Enbiyâ Sûresi 50. Ayet Tefsiri


50 / 112


Enbiyâ Sûresi Hakkında

Enbiyâ sûresi Mekke’de nâzil olmuştur. 112 âyettir. اَلأنْبِيَاءُ (enbiyâ), kelime olarak “nebî” kelimesinin çoğulu olup “peygamberler” anlamına gelir. Bir kısım peygamberlerin kıssalarından ibretli sahneler beyân etmesi sebebiyle “Enbiyâ sûresi” ismini almıştır. Mushaf tertîbine göre 21, iniş sırasına göre 73. sûredir.

Enbiyâ Sûresi Konusu

Sûrenin başlangıcında, Resûlullah (s.a.s.) ve Kur’an’a iman etmeyenlerin, artık hesap vakitlerinin iyice yaklaşmış olmasıyla birlikte hakikat karşısındaki derin gafletleri, şaşkınlıkları, perişan âkıbetleri dile getirilir ve başlarına helak edici musîbetler geldiğinde onların bundan kurtuluşlarının mümkün olmayacağı belirtilir. Allah’ın ulûhiyette tekliğine, birliğine ve kudretine en büyük delilin, kâinattaki emsalsiz âhenk olduğuna; Allah’tan başka bir ilâhın varsayılması durumunda bu ahengin yerini anarşi ve bozukluğun alacağına dikkat çekilir. Göklerle yerin yoktan var edilmesi, her canlı varlığın sudan yaratılması, yeryüzündeki dağlar, yollar, gece, gündüz, güneş ve ay birer ilâhî kudret nişânesi olarak zikredilir. Ölüm, âhiret, hesap, cennet, cehennem vurgusu yapılır. Sonra da Hz. Mûsâ, Hz. İbrâhim, Hz. Lût, Hz. Nûh, Hz. Dâvûd, Hz. Süleyman, Hz. İsmâil, Hz. İdris, Hz. Zülkifl, Hz. Yûnus, Hz. Zekeriya, Hz. Meryem ve Hz. İsa’nın kıssalarından pek ibretli birer, ikişer kesit sunulur. Âlemlere rahmet olarak gönderilen Efendimiz (s.a.s.)’in risâletinden istifade ile, göklerin kağıt tomarı gibi dürüleceği kıyamet gününde, ebedî azaba düçar olanlardan değil, o dehşetli manzaraların kendilerini tasalandırmadığı, meleklerin kendilerini cennetle müjdelediği bahtiyâr insanlardan olmak tavsiye edilir.
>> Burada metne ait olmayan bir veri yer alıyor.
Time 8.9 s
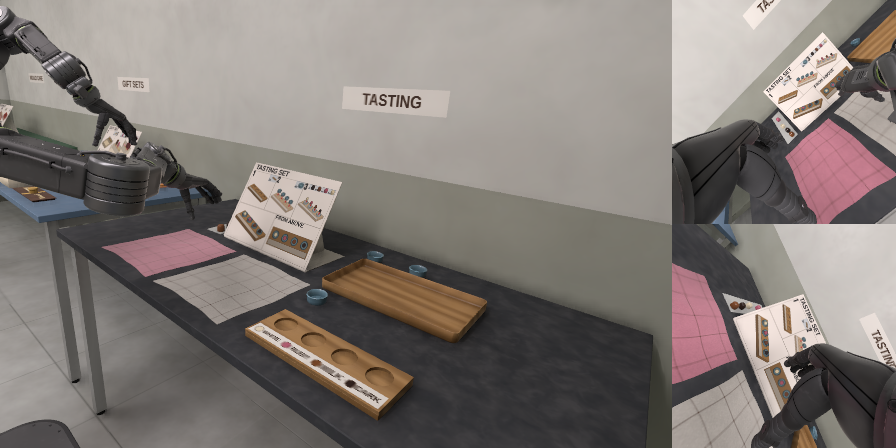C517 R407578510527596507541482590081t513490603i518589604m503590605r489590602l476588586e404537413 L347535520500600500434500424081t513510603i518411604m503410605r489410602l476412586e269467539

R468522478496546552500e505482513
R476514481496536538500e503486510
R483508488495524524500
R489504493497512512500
Enbiyâ Sûresi Nuzül Sebebi

         Mushaftaki sıralamada yirmi birinci, iniş sırasına göre yetmiş üçüncü sûredir. İbrâhim sûresinden sonra, Mü’minûn sûresinden önce Mekke döneminde inmiştir. Abdullah b. Mes‘ûd, “Benî İsrâil (İsrâ), Kehf, Meryem, Tâhâ ve Enbiyâ sûreleri, benim Mekke’de ilk öğrendiğim güzel sûrelerdir” demiştir (Buhârî, “Tefsîr”, 21/1). Bazı müfessirler 44. âyetinin Medine döneminde nâzil olduğu kanaatindedir.
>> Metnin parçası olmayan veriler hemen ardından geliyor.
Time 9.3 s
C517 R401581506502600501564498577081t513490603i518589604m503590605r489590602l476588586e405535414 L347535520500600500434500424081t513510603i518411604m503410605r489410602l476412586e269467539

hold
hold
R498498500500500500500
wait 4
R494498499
وَهٰذَا ذِكْرٌ مُبَارَكٌ اَنْزَلْنَاهُۜ اَفَاَنْتُمْ لَهُ مُنْكِرُونَ۟ ﴿٥٠﴾
Karşılaştır 50: İşte bu Kur’an da bizim indirdiğimiz çok şerefli, her bakımdan bereket yüklü, öğüt kaynağı bir kitaptır. Hal böyleyken siz onu inkâr mı ediyorsunuz?

TEFSİR:

Yüce Allah, Hz. Mûsâ’ya Tevrat’ı verdiği gibi Habîb-i Ekrem (s.a.s.)’e de Kur’ân-ı Kerîm’i vermiştir. O zikirdir; Allah’ı tanıtır, hatırlatır, anlatır. O’nun emir ve yasaklarını, sevdiklerini ve sevmediklerini, râzı olduklarını ve olmadıklarını bildirir. O mübârektir; bereketlidir, devamlıdır, faydası çok ve ihtivâ ettiği ilimler boldur. Onun indirilmesinde ve ondaki hayranlık veren üslup ve beyânda, belâgat ve fesahatta yadırganacak, hoş karşılanmayacak hiçbir şey yoktur. O, Hz. Muhammed (s.a.s.)’in en büyük mûcizesidir. Böyle bir kitabı yalanlamak ve inkâr etmek olacak şey değildir.
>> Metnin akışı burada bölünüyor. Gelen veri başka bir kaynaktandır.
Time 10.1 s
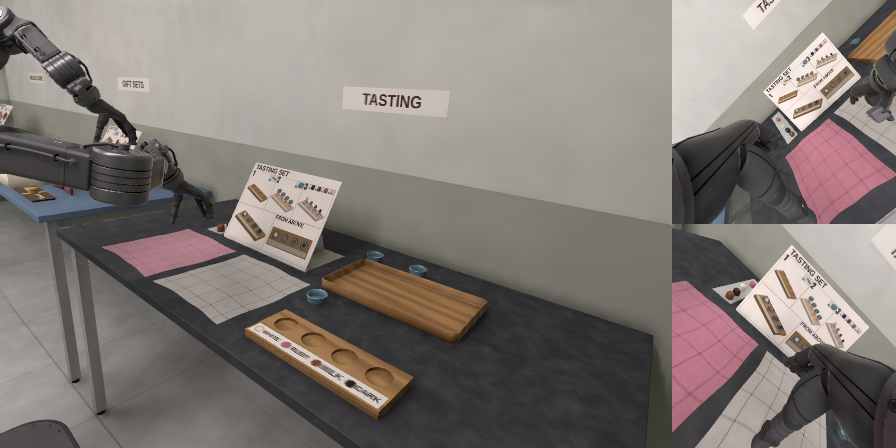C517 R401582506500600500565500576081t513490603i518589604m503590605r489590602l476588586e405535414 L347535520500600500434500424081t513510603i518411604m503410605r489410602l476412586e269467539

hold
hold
Sûrenin başından buraya kadar Allah’ın birliği, âhiret ve peygamberlik gibi dinin esas mevzuları hakkında bilgiler verildikten sonra şimdi de hem bu esasları pekiştirmek, hem Resûlullah (s.a.s.) ve mü’minleri teselli etmek, hem de muhatapların ders ve ibret almalarını sağlamak maksadıyla peygamberlerin kıssalarından dikkat çekici kesitler sunulmaktadır. Bu kıssalar, anlatıldıkları çerçeve içinde ele alındığında, şu mühim hususlara temas etmek üzere burada yer aldıkları açığa çıkar:

  Daha önce gönderilen tüm peygamberler birer insandı. Bu sebeple Hz. Muhammed (s.a.s.) gibi bir insanın peygamber olarak gönderilmesinde şaşılacak bir şey yoktur.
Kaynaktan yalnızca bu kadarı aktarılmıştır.